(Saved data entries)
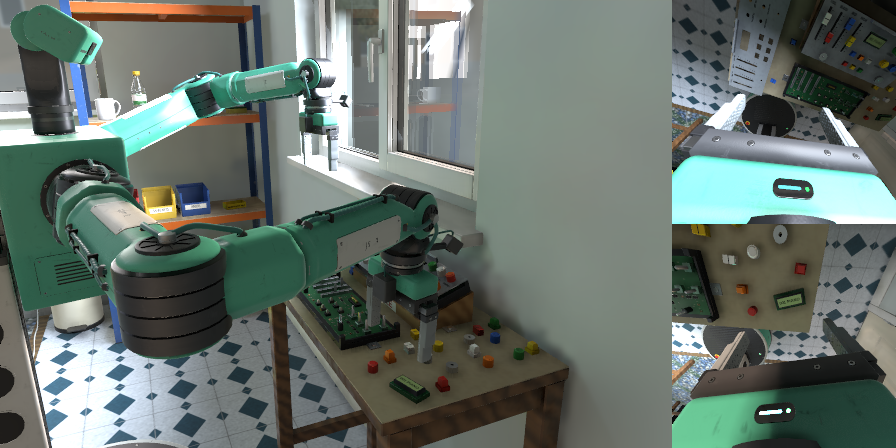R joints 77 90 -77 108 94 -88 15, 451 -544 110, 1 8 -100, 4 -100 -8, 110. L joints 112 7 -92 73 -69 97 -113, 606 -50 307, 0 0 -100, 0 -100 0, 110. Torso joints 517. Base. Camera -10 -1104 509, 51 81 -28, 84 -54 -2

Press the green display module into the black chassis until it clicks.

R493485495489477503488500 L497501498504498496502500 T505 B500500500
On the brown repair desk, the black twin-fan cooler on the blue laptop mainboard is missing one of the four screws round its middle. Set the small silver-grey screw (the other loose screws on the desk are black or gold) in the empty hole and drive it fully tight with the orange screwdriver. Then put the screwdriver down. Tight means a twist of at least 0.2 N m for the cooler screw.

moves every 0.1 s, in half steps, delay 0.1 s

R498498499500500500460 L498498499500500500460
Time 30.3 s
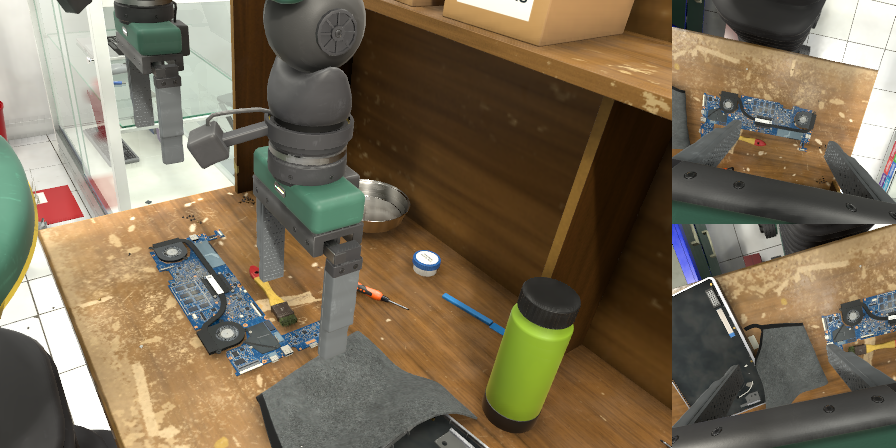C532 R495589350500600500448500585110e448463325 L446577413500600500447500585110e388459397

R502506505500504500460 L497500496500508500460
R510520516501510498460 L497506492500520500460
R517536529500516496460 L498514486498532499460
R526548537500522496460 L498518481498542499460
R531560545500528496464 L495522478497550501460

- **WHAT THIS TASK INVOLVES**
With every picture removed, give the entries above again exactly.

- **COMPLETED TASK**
R joints 77 90 -77 108 94 -88 15, 451 -544 110, 1 8 -100, 4 -100 -8, 110. L joints 112 7 -92 73 -69 97 -113, 606 -50 307, 0 0 -100, 0 -100 0, 110. Torso joints 517. Base. Camera -10 -1104 509, 51 81 -28, 84 -54 -2

Press the green display module into the black chassis until it clicks.

R493485495489477503488500 L497501498504498496502500 T505 B500500500
On the brown repair desk, the black twin-fan cooler on the blue laptop mainboard is missing one of the four screws round its middle. Set the small silver-grey screw (the other loose screws on the desk are black or gold) in the empty hole and drive it fully tight with the orange screwdriver. Then put the screwdriver down. Tight means a twist of at least 0.2 N m for the cooler screw.

moves every 0.1 s, in half steps, delay 0.1 s

R498498499500500500460 L498498499500500500460
Time 30.3 s
C532 R495589350500600500448500585110e448463325 L446577413500600500447500585110e388459397

R502506505500504500460 L497500496500508500460
R510520516501510498460 L497506492500520500460
R517536529500516496460 L498514486498532499460
R526548537500522496460 L498518481498542499460
R531560545500528496464 L495522478497550501460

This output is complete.